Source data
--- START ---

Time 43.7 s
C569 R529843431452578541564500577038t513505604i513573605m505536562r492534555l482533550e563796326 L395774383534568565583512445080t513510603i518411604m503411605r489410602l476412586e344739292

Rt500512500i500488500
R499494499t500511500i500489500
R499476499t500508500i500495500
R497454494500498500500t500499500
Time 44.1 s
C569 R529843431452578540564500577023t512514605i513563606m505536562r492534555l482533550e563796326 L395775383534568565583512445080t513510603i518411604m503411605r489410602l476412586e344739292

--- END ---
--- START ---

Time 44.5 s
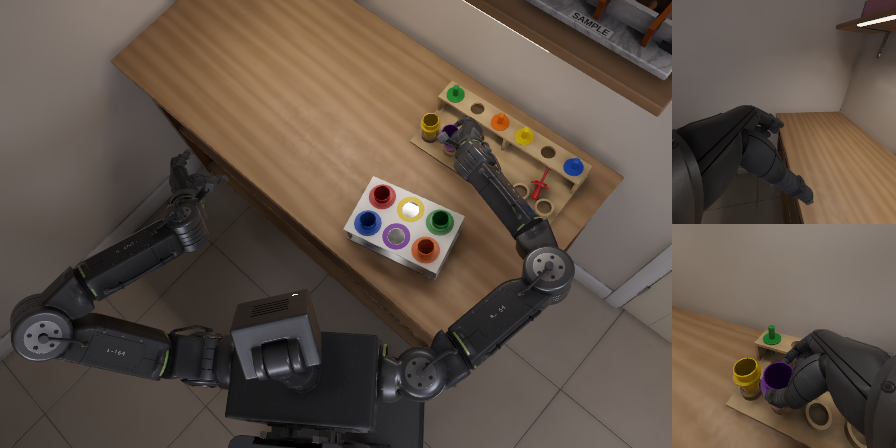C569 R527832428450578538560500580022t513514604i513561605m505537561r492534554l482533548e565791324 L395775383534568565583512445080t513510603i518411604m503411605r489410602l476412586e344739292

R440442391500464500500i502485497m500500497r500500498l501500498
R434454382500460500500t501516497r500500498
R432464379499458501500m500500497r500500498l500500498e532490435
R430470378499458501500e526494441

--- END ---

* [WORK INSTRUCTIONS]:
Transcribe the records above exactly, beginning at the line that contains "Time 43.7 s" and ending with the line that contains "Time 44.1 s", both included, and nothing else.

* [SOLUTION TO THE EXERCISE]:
Time 43.7 s
C569 R529843431452578541564500577038t513505604i513573605m505536562r492534555l482533550e563796326 L395774383534568565583512445080t513510603i518411604m503411605r489410602l476412586e344739292

Rt500512500i500488500
R499494499t500511500i500489500
R499476499t500508500i500495500
R497454494500498500500t500499500
Time 44.1 s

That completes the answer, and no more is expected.